New York commercial rates average 19.03¢/kWh — 35% above the national average. Con Edison’s 3.5% rate hike compounds the pressure, and NYISO projects a 650 MW summer capacity shortfall. NYC businesses paying Zone J nodal prices face the highest exposure.

MISO (Midwest — IL, IN, MI, WI, MN, IA)

MISO commercial rates remain relatively affordable in the Midwest, but the 2026/27 PRA reveals a 1.9 GW capacity gap, and DR verification tightening could widen it.

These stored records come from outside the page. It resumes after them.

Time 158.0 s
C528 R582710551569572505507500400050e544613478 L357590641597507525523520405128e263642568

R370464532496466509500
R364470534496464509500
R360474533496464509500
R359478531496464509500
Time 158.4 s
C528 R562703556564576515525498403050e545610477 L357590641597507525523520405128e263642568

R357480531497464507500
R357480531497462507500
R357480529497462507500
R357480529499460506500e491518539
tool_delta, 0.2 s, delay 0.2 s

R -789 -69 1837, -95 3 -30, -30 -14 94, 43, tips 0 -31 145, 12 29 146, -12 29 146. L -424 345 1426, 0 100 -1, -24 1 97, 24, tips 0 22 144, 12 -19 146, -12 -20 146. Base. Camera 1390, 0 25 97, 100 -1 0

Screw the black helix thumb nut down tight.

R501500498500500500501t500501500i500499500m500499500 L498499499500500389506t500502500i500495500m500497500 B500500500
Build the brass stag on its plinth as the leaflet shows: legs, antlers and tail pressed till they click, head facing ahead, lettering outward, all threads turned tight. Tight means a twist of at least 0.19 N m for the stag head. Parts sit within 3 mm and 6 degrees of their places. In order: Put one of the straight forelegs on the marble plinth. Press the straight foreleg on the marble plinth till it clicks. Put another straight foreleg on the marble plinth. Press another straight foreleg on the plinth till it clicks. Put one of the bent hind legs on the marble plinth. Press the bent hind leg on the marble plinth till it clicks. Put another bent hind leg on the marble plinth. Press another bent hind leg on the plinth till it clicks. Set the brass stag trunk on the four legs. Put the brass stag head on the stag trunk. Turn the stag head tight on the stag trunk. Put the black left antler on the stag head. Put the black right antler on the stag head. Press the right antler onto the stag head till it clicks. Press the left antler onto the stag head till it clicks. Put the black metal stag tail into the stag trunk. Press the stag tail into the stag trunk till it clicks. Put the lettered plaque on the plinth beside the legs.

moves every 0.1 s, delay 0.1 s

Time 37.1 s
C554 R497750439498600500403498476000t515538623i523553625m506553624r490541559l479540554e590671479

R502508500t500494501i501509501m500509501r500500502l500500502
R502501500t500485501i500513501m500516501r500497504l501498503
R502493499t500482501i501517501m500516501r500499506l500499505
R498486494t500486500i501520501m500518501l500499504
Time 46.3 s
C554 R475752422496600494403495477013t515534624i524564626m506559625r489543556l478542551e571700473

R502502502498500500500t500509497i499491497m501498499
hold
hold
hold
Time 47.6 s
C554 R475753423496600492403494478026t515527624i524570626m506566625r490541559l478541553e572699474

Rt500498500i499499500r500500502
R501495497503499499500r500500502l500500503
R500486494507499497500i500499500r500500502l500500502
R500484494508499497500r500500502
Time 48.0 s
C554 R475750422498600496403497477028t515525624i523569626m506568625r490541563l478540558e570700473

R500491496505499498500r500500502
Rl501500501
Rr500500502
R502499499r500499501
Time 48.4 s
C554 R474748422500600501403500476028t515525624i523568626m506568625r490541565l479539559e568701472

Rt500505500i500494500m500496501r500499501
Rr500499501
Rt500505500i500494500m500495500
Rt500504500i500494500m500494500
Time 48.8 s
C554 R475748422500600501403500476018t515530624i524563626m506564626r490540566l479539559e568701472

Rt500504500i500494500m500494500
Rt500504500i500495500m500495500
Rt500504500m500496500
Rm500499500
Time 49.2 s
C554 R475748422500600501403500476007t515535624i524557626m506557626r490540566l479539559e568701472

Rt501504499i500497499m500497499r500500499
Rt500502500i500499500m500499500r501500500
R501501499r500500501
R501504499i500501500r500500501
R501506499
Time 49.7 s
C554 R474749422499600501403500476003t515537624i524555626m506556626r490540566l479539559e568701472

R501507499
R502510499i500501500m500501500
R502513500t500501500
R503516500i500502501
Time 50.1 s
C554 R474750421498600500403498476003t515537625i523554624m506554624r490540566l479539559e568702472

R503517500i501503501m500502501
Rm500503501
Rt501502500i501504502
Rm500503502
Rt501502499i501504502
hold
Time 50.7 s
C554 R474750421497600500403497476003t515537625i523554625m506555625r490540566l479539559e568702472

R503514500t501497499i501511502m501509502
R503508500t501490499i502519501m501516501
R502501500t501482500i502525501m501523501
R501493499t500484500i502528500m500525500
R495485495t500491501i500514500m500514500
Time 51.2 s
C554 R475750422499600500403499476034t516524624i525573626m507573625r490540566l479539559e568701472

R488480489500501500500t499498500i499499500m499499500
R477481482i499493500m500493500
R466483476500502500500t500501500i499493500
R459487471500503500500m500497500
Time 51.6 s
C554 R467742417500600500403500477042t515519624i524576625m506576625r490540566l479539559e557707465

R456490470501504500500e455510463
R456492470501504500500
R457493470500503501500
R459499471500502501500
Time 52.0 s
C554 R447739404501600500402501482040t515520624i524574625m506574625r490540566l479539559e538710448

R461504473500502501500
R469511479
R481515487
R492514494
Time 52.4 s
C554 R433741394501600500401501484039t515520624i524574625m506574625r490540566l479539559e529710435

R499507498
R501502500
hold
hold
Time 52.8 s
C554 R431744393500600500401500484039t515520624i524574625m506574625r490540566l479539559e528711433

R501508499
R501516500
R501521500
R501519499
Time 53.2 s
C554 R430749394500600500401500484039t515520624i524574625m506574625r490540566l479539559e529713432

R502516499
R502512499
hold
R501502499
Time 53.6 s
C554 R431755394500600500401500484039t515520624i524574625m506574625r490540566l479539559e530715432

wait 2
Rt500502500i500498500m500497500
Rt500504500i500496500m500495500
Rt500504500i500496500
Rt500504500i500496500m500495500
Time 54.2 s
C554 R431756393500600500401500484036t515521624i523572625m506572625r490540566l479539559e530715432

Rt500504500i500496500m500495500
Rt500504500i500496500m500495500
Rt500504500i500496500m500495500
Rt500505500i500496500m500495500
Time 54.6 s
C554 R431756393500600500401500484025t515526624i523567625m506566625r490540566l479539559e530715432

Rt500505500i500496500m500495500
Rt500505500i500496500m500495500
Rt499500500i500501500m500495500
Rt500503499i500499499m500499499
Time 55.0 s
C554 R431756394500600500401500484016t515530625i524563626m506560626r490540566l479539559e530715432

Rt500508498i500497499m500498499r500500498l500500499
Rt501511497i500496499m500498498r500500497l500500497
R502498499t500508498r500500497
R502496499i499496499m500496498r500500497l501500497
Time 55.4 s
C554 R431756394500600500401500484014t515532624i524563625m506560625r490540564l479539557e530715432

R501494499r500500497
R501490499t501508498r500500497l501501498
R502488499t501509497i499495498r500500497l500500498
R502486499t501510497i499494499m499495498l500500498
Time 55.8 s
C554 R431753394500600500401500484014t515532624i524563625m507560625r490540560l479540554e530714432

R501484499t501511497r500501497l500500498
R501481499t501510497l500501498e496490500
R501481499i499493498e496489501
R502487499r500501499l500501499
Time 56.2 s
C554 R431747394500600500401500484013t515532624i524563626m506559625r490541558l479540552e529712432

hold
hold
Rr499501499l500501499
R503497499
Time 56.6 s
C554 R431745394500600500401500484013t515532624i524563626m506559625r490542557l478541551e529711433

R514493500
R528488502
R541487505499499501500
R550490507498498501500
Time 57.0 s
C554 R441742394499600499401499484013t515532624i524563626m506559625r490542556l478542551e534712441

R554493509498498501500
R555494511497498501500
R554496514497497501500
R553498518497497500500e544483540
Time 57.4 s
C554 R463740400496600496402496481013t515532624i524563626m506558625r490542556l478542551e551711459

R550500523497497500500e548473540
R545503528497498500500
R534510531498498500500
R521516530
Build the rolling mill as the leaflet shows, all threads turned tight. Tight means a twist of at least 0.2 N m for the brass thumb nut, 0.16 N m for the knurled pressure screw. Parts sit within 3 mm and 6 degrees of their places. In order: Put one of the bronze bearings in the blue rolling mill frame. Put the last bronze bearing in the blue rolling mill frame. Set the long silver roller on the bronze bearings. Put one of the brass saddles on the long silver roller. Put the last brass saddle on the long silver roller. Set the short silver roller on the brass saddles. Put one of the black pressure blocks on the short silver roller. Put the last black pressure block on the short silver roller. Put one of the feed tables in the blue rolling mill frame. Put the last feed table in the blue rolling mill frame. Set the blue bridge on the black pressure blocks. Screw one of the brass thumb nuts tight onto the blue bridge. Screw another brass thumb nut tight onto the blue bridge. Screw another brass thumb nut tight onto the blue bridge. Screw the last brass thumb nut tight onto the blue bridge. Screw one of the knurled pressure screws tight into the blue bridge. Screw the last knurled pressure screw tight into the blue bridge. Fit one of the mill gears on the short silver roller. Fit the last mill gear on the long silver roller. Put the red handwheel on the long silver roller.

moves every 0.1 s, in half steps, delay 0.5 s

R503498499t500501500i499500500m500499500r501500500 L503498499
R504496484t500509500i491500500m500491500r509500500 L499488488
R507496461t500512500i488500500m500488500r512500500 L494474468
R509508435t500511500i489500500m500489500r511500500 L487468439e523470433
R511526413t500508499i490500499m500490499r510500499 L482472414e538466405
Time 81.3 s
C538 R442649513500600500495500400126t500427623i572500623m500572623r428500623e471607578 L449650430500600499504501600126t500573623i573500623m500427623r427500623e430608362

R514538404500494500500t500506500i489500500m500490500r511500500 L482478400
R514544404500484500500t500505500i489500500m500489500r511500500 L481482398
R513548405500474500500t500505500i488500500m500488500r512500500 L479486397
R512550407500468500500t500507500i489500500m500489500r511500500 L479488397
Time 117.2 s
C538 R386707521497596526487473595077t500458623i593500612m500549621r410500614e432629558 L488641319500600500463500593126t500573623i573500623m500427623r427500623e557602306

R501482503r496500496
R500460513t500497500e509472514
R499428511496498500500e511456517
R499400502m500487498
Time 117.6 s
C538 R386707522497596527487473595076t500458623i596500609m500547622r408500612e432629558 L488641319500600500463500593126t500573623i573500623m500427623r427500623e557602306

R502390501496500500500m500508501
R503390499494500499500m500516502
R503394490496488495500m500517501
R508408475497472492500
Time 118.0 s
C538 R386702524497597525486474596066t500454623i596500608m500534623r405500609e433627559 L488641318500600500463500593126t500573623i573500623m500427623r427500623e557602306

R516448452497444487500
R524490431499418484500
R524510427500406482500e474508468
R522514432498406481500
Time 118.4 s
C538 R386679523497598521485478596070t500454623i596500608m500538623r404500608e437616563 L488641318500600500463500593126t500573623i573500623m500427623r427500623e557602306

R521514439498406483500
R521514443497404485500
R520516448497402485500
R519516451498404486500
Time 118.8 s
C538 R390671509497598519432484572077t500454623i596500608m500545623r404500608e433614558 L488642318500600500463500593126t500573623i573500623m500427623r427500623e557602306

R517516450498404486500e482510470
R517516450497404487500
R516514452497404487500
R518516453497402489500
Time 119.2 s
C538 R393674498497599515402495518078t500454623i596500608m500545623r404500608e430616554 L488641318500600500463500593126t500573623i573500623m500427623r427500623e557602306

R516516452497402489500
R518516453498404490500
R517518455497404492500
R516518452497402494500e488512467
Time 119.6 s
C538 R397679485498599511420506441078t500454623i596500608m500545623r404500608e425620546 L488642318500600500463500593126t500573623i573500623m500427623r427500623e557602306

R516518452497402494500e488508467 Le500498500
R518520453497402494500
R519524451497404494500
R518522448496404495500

Results April 28 will signal whether Midwest capacity costs follow PJM’s trajectory.

Action Items for Commercial Electricity Buyers

  • PJM territory (June 2026 deadline): Lock in supply contracts before the $329/MW-day capacity cost flows through. Pass-through contracts will see immediate impact on June 1.
  • Deregulated states: Request competitive bids from at least 3 Retail Electric Providers. Compare fixed vs. indexed structures. Use our Savings Calculator to model scenarios.
  • Load flexibility: Enroll in demand response programs — PJM, NYISO, and ERCOT all offer revenue streams for curtailable commercial loads. See our Demand Response Hub.
  • Budget forecasting: Build a 10–15% rate increase buffer into 2026/2027 energy budgets, rising to 15–20% for PJM-territory facilities.